土井:組織を全体像で見られるようになるんですよね。どんなに大きな会社にも、大事にしている価値観や戦略があります。そういった視点から、日常的にさまざまな会社の決算書を読んだりするようになりました。
あと少し毛色が違う話ですが、他国のCEOインターンの人たちと交流できる点も魅力だと思います。世界48か国の優秀な学生とコミュニケーションを取り、カルチャーの違いを知りながら、刺激を受けられるんです。
——そもそも、どういった経緯で「CEO for One Month」に参加することになったのですか?
土井:最初は「ノリ」ですね(笑)。
ちょうど大学もあまり忙しくない時期に、Facebookでプログラムの存在を知り、「面白そうだし応募してみるか」と。長期インターンに参加したことはあったのですが、現場での実務経験を積むタイプのものだったので、「これだけ大きな集団を率いるって、どういうことなんだろう」と気になったんです。
——選考ではどういった点に苦労されましたか?
土井:最後のプレゼンが一番大変でしたね。書類選考、ワークショップ、面接などを経て、最後に社長や本部長の前で「2030年のアデコジャパンの戦略」をプレゼンするのですが、資料作りに苦労しました。ここでも徹夜した記憶があります(笑)。

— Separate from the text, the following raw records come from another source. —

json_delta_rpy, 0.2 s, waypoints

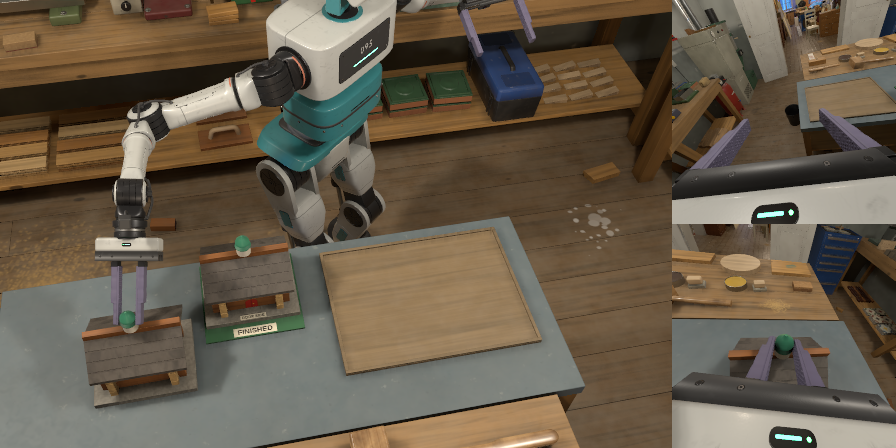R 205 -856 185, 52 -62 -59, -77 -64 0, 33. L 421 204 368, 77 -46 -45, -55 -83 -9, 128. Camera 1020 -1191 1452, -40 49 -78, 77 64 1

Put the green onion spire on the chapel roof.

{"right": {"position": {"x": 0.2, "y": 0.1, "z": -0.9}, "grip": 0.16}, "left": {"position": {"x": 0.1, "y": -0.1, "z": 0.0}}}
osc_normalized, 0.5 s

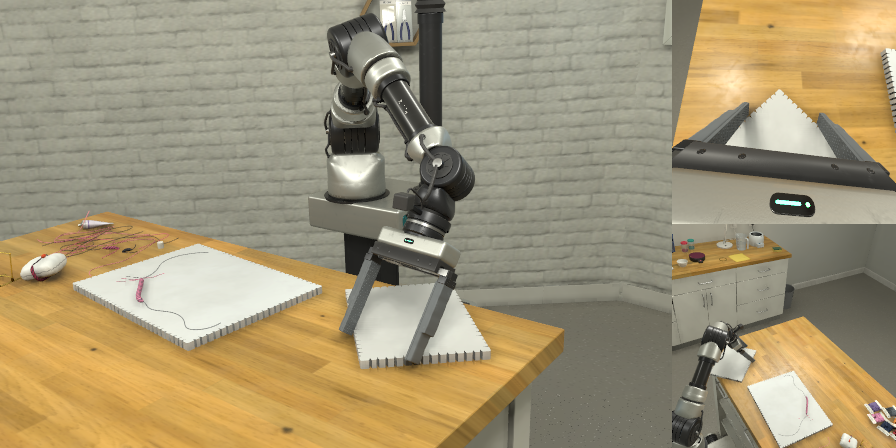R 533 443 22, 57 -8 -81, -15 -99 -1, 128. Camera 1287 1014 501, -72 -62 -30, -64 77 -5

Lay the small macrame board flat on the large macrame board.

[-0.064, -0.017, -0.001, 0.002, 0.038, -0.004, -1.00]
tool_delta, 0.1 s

——そうしたご自身の経験も踏まえ、どんな学生さんにこのプログラムをオススメしたいか、お伺いしたいです。
土井:自分の得たいものや課題が明確で、プログラムに貪欲に時間を割ける人にオススメしたいです。自由度が高い分、前のめりに目的意識を持ってコミットしないと、何も得られずに終わってしまうかもしれません。プログラムを通じて身につけたいものを高い解像度でイメージできている人の方が、これからの自分に大限生かせる体験ができると思います。

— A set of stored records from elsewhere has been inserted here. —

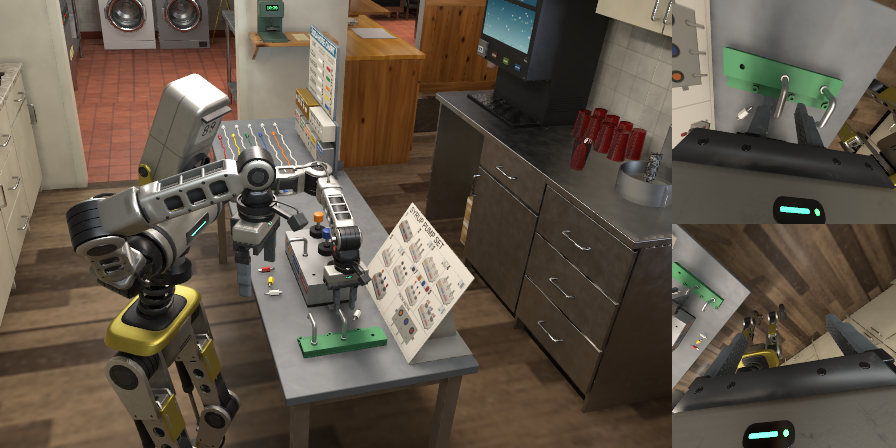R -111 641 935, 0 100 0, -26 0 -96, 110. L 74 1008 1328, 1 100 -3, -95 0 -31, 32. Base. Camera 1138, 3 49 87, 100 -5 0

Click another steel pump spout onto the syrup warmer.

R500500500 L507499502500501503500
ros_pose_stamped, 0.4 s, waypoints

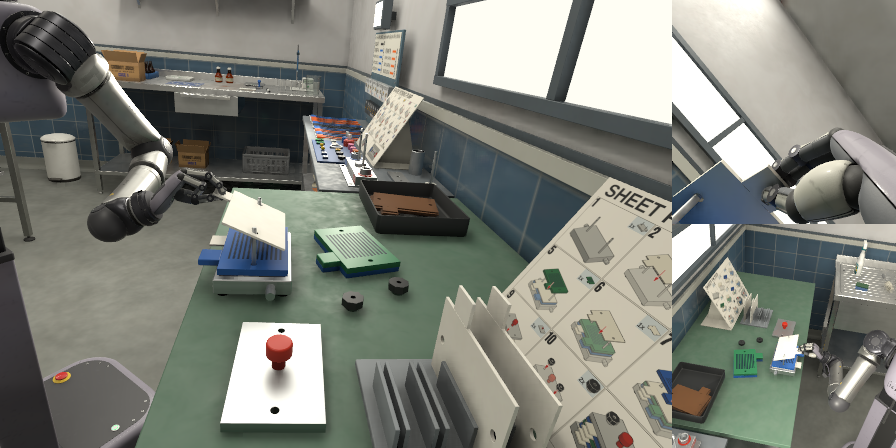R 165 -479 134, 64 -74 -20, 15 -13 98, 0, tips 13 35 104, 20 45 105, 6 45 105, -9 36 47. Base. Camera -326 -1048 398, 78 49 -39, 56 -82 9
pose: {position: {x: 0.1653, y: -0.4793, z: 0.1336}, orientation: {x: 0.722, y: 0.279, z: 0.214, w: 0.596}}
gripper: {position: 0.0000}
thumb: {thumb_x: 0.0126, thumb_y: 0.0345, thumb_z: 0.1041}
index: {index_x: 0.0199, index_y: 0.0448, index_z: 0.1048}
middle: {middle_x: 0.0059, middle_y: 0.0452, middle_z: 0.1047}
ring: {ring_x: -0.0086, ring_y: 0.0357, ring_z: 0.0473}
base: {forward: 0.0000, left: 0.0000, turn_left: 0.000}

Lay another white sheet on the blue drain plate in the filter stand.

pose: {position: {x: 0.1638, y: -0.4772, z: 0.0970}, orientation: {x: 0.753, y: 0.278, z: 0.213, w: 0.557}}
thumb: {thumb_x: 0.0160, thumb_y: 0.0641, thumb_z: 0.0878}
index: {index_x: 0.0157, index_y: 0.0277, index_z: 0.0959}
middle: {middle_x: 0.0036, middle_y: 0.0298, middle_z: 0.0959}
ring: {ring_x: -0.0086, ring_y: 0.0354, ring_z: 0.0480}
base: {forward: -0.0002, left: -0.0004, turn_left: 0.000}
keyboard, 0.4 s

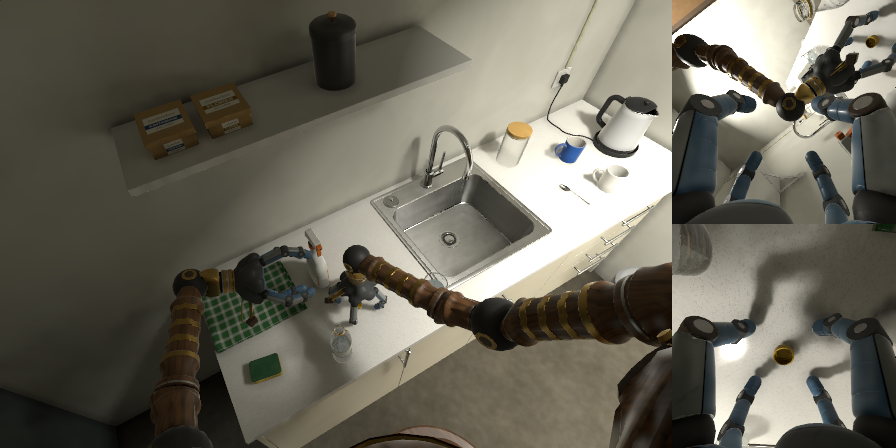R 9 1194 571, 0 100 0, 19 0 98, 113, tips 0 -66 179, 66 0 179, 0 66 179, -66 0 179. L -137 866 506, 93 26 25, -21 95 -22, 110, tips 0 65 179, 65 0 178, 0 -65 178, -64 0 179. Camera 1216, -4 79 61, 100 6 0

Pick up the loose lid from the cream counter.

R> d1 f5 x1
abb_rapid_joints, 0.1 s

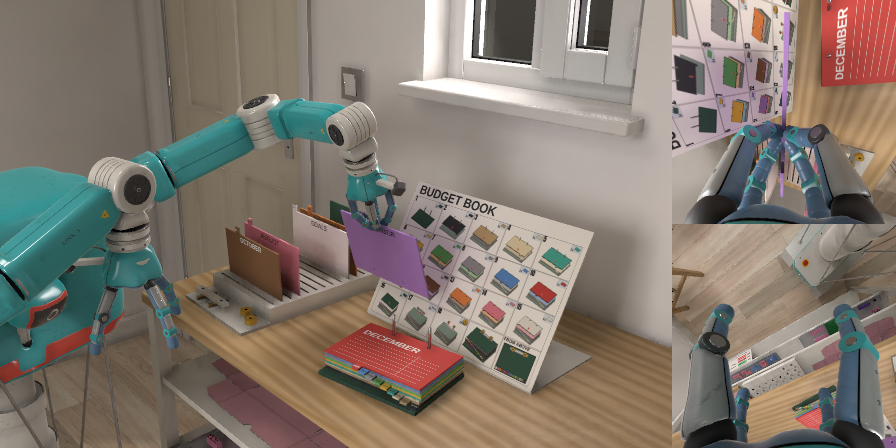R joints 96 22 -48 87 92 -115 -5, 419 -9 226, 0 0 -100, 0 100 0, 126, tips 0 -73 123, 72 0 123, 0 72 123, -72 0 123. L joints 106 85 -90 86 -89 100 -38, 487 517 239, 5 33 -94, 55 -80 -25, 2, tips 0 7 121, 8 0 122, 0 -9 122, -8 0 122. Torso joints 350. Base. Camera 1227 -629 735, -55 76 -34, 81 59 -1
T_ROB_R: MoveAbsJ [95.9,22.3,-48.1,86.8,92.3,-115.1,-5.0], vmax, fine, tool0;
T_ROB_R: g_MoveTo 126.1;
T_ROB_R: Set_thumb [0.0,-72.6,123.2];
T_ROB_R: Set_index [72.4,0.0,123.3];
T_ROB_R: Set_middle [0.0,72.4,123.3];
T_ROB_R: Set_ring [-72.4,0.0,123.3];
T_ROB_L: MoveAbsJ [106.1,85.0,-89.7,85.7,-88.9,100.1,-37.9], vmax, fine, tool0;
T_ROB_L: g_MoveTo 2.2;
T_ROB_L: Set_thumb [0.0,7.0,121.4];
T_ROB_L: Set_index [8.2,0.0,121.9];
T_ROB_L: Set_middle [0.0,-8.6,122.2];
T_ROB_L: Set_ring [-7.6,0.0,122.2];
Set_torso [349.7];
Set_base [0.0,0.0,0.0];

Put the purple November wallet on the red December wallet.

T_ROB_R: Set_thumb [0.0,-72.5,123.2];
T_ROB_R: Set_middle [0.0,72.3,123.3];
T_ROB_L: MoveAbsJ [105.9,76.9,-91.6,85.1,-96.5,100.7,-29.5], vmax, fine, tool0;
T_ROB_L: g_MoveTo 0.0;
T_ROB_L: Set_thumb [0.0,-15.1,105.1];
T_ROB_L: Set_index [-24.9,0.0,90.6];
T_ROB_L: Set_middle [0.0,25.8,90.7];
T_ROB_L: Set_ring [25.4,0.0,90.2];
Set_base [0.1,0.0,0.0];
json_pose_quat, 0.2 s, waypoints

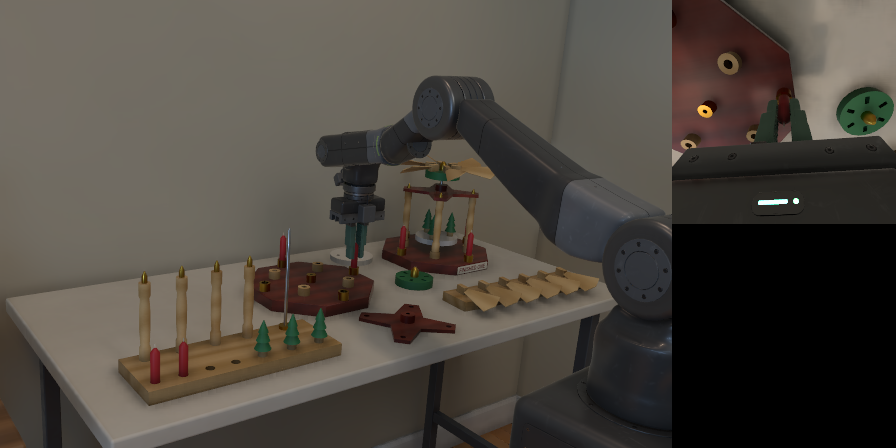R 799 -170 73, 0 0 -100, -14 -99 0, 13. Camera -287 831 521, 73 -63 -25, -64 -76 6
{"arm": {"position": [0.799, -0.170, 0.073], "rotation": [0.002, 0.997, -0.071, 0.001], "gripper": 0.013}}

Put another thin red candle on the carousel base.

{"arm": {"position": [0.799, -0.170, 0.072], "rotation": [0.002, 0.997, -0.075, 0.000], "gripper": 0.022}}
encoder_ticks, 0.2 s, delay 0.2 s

——最後に、読者の学生の方に向けてメッセージをいただけますか?
土井:いち早く行動して、失敗することが大事だと思います。大抵のことは、自分で経験してみないと分からない。たとえば「クリエイターになりたい」と思っている人が、実際にコンテンツ制作に関わってみたらストレスフルで、実は作ったコンテンツをお金に変えていくマーケティングの方に適性があった、といったケースもあるでしょう。だけど一度コンテンツ制作を体験してみて「自分には適性がない」と分かったなら、それで良いじゃないですか。
できるだけ早く小さく失敗することが、納得のいくキャリアを切り拓いていく最善の方法。もちろん僕も失敗は怖いですが、失敗の痛みは意外にすぐ消えます。周囲の人だって、自分が失敗したことなんてすぐ忘れてしまう。だったら早く失敗して、自分の進む道を明確にしていくのが良いのではないでしょうか。